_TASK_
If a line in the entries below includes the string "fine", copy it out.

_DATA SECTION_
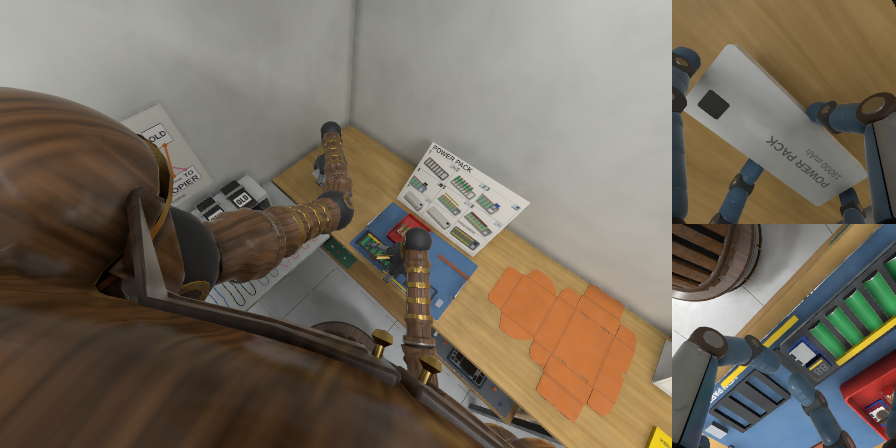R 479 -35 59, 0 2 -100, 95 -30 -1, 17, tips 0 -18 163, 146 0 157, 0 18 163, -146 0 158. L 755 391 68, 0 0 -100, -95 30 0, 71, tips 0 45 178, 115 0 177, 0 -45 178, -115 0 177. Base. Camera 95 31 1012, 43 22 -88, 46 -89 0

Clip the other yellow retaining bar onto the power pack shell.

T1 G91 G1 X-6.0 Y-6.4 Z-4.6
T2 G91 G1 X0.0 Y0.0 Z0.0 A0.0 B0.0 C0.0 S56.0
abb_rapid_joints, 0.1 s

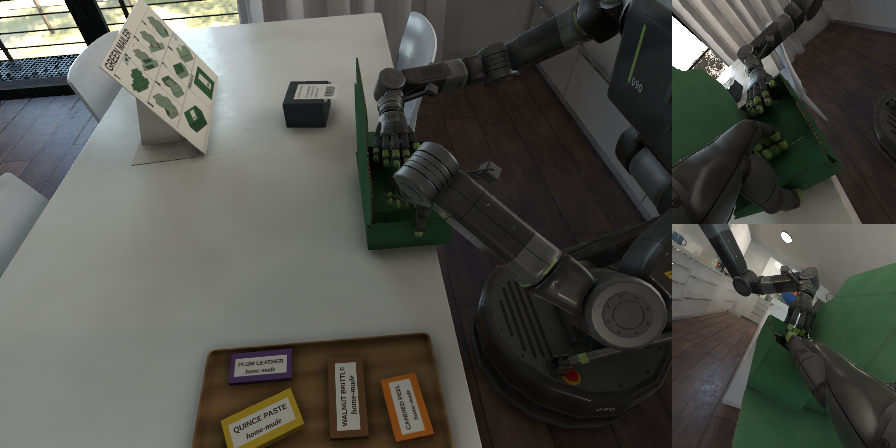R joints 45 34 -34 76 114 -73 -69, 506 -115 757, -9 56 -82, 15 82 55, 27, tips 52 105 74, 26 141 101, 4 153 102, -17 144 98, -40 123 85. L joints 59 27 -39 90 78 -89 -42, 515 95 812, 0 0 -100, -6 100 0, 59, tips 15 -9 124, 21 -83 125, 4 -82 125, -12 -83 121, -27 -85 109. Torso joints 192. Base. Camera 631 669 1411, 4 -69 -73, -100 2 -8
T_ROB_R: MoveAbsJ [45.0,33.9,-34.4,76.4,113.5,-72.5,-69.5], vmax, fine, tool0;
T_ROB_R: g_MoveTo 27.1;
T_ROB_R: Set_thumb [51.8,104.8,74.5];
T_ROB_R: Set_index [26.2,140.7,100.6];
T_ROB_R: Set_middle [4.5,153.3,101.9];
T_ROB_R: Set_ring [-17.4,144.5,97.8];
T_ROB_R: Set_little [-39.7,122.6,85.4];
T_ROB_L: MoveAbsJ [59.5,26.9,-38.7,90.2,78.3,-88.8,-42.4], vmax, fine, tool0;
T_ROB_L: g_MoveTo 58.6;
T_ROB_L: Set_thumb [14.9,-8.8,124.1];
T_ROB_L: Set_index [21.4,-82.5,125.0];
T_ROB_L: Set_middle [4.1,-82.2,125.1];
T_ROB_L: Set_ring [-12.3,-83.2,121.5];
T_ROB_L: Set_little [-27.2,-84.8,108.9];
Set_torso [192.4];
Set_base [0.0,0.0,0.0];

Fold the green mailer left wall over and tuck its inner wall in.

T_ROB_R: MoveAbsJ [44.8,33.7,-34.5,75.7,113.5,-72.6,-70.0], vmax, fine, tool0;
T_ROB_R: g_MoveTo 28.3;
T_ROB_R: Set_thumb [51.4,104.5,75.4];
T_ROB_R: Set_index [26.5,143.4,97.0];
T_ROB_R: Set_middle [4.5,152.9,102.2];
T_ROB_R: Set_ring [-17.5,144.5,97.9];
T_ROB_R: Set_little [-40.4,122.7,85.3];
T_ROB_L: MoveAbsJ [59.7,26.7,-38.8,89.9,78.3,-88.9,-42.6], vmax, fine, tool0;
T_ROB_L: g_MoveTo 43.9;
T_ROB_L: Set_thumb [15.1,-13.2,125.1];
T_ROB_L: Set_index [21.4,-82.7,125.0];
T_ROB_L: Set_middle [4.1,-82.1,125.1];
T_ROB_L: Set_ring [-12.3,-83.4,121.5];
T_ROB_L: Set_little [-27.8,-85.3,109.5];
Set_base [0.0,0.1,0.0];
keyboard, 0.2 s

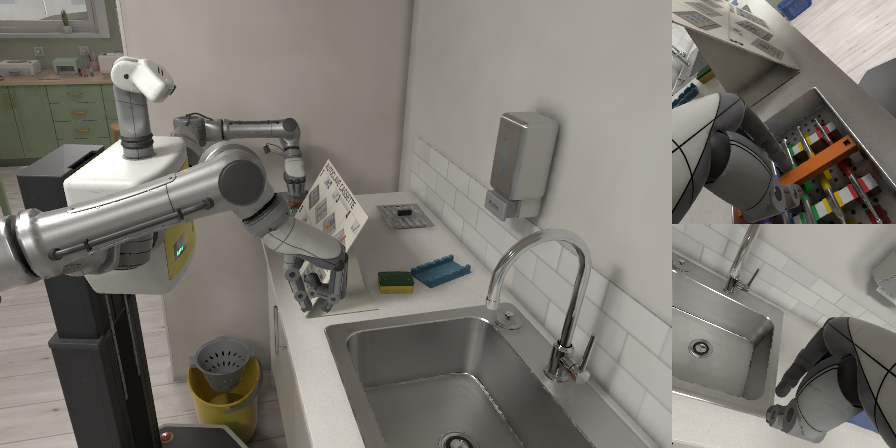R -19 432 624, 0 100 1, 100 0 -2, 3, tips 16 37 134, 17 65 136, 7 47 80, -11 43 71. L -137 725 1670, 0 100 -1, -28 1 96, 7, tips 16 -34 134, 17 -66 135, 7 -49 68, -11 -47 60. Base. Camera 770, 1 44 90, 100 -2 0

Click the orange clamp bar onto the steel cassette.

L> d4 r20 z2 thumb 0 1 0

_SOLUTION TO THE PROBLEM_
T_ROB_R: MoveAbsJ [45.0,33.9,-34.4,76.4,113.5,-72.5,-69.5], vmax, fine, tool0;
T_ROB_L: MoveAbsJ [59.5,26.9,-38.7,90.2,78.3,-88.8,-42.4], vmax, fine, tool0;
T_ROB_R: MoveAbsJ [44.8,33.7,-34.5,75.7,113.5,-72.6,-70.0], vmax, fine, tool0;
T_ROB_L: MoveAbsJ [59.7,26.7,-38.8,89.9,78.3,-88.9,-42.6], vmax, fine, tool0;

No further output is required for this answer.